Good news for landlords or those who rent out homes, apartments, condos or townhouses. The Internal Revenue Service recently issued Revenue Procedure 2019-38 that has a safe harbor allowing certain interests in rental real estate, including interests in mixed-use property, to be treated as a trade or business for purposes of the qualified business income deduction under section 199A of the Internal Revenue Code (section 199A deduction).
If the safe harbor requirements are met in their entirety, an interest in rental real estate will be treated as a single trade or business for purposes of the section 199A deduction, the IRS explained in a news release.
However, if an interest in real estate fails to satisfy all the requirements of the safe harbor, it may still be treated as a trade or business for purposes of the section 199A deduction if it otherwise meets the definition of a trade or business in the Section 199A regulations.
This safe harbor is available for taxpayers who want to claim the section 199A deduction with respect to a “rental real estate enterprise.” Solely for purposes of this safe harbor, a rental real estate enterprise is defined as an interest in real property held to generate rental or lease income, according to the IRS.
That explained, it may consist of an interest in a single property or interests in multiple properties. The taxpayer or a relevant passthrough entity (RPE) relying on this revenue procedure must hold each interest directly or through an entity disregarded as an entity separate from its owner. For example, as a limited liability company with a single member.
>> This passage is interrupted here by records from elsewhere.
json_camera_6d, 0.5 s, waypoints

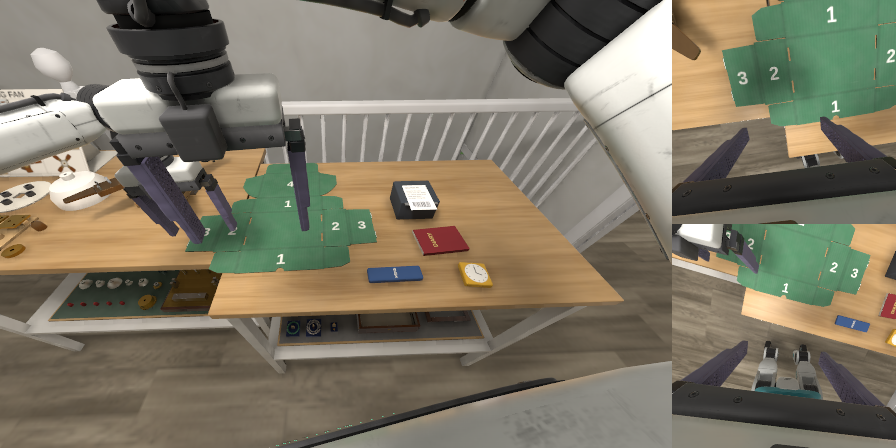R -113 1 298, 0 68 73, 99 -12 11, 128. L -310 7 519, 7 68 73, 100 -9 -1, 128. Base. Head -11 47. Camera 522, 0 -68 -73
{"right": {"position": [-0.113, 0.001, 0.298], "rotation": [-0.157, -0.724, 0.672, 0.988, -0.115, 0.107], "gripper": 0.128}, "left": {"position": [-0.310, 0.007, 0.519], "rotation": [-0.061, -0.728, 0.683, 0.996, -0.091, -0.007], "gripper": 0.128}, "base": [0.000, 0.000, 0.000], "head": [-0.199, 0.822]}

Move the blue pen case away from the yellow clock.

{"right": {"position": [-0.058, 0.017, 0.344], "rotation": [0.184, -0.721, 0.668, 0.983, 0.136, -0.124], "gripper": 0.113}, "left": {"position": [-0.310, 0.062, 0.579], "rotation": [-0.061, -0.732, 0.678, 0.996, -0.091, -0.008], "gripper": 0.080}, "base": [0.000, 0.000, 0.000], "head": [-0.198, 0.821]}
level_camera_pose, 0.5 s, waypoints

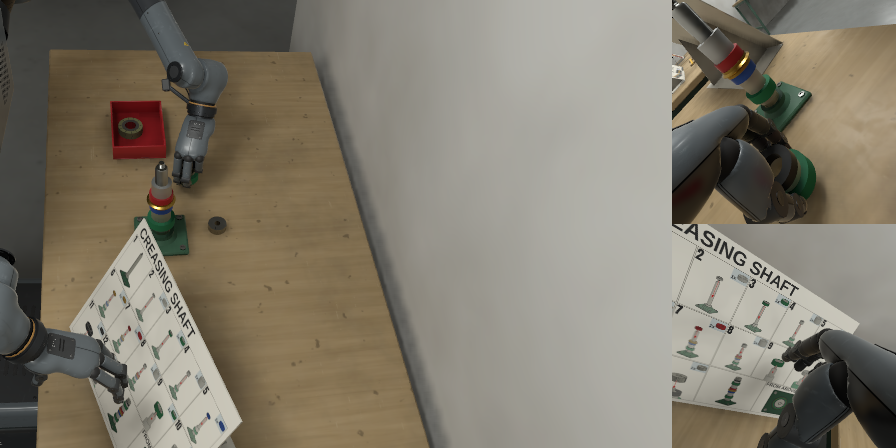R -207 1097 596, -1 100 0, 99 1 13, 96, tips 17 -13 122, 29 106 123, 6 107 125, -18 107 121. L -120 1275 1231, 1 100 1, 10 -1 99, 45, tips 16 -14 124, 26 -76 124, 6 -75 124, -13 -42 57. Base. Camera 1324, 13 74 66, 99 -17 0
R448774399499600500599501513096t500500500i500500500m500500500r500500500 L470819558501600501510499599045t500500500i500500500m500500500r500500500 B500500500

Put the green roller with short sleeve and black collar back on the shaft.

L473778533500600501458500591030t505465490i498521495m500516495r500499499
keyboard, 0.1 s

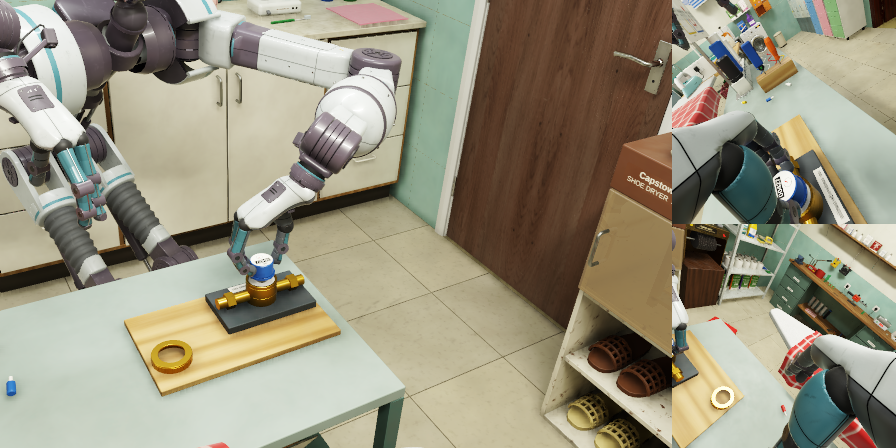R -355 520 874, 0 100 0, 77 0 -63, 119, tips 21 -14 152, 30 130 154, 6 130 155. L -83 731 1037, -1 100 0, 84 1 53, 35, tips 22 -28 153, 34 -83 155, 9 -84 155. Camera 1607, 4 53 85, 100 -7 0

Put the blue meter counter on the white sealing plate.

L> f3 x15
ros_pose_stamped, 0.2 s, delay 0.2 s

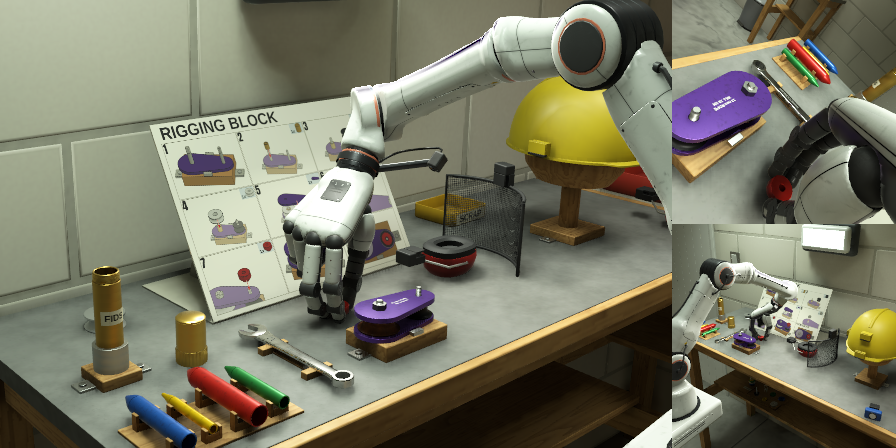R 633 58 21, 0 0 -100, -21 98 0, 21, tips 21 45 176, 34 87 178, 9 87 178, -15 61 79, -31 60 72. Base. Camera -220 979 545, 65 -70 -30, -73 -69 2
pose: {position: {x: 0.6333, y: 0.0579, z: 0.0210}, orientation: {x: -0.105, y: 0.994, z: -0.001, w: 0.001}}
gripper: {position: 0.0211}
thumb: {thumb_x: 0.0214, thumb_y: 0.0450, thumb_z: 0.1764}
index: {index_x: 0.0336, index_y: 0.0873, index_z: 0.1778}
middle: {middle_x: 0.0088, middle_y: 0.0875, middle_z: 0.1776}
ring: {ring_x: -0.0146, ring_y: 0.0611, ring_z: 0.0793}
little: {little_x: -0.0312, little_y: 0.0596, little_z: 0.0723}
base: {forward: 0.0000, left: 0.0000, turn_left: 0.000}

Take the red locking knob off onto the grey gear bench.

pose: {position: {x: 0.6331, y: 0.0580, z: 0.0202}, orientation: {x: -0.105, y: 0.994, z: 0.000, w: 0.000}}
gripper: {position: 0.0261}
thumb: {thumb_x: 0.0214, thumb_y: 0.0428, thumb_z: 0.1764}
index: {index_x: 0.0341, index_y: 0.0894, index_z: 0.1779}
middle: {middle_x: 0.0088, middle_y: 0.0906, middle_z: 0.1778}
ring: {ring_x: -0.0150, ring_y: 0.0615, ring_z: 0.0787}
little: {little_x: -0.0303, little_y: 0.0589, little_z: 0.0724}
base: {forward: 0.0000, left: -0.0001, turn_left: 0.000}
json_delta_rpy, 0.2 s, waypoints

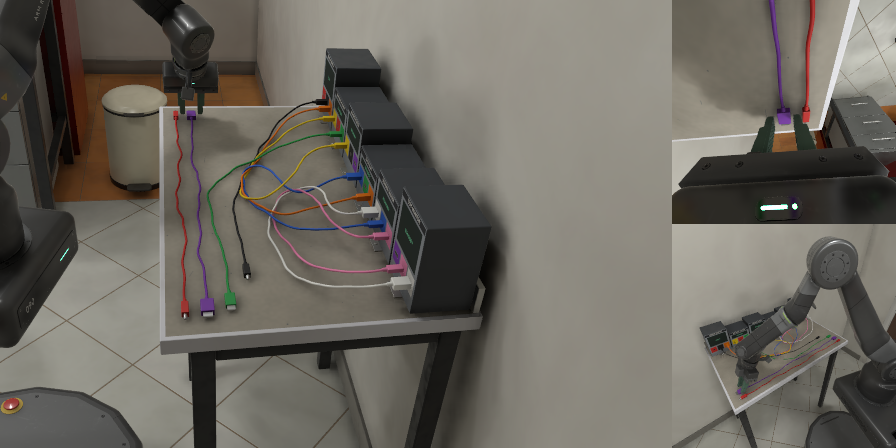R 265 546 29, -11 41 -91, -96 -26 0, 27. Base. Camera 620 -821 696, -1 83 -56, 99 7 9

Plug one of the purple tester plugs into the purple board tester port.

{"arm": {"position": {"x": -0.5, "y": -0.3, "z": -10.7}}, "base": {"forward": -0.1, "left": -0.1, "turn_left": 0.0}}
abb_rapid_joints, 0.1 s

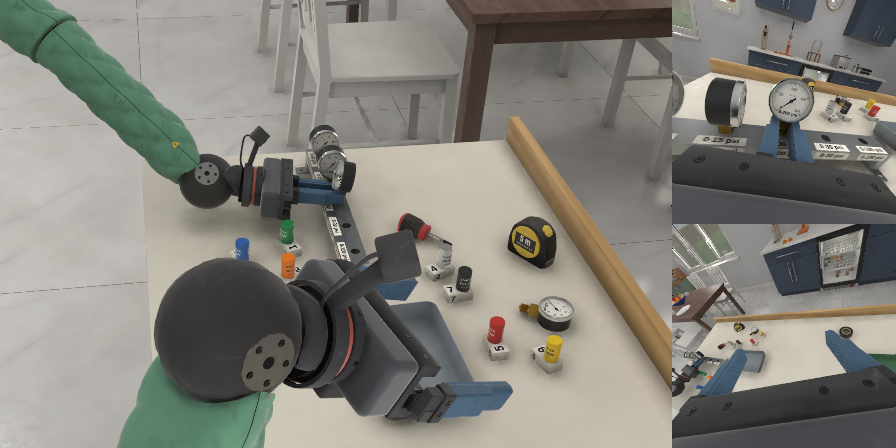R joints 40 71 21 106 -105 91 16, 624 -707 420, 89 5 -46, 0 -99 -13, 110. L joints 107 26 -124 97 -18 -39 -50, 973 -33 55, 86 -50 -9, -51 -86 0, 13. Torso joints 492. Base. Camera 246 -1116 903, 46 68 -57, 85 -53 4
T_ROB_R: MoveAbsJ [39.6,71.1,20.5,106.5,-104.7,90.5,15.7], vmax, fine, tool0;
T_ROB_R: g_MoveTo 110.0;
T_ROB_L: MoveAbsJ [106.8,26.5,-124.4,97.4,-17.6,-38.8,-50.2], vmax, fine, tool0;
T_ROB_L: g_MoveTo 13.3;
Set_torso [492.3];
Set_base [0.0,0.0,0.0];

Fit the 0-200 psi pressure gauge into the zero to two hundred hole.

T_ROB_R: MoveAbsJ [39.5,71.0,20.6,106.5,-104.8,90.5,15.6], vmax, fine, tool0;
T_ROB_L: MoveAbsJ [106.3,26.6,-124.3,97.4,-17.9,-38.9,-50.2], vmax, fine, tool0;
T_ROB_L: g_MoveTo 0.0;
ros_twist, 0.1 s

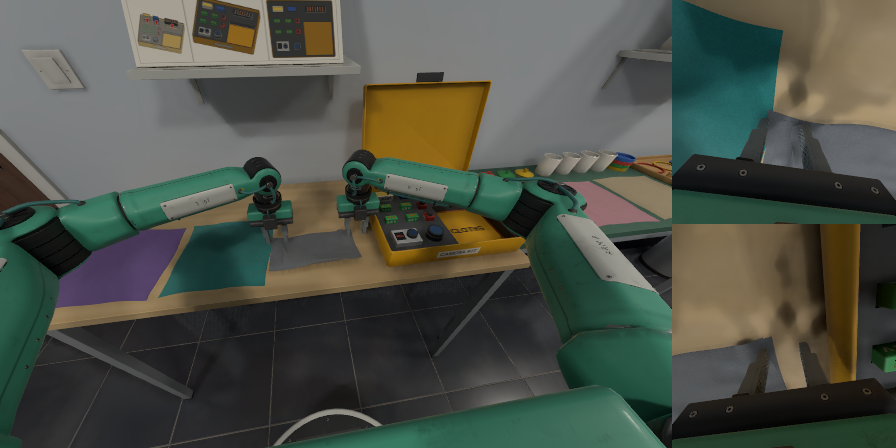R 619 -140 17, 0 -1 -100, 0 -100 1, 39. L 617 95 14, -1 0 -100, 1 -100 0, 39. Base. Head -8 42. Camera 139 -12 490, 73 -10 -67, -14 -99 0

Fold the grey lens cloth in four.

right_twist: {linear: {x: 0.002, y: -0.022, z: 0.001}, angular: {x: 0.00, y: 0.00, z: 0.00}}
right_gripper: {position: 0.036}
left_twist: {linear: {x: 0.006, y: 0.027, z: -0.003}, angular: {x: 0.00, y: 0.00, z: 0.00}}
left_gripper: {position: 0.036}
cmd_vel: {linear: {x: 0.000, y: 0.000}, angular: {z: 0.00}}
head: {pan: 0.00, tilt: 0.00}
The following requirements must be met by taxpayers or RPEs to qualify for this safe harbor:
- Separate books and records are maintained to reflect income and expenses for each rental real estate enterprise.
- For rental real estate enterprises that have been in existence less than four years, 250 or more hours of rental services are performed per year. For other rental real estate enterprises, 250 or more hours of rental services are performed in at least three of the past five years.
- The taxpayer maintains contemporaneous records, including time reports, logs, or similar documents, regarding the following: hours of all services performed; description of all services performed; dates on which such services were performed; and who performed the services.
- The taxpayer or RPE attaches a statement to the return filed for the tax year(s) the safe harbor is relied on.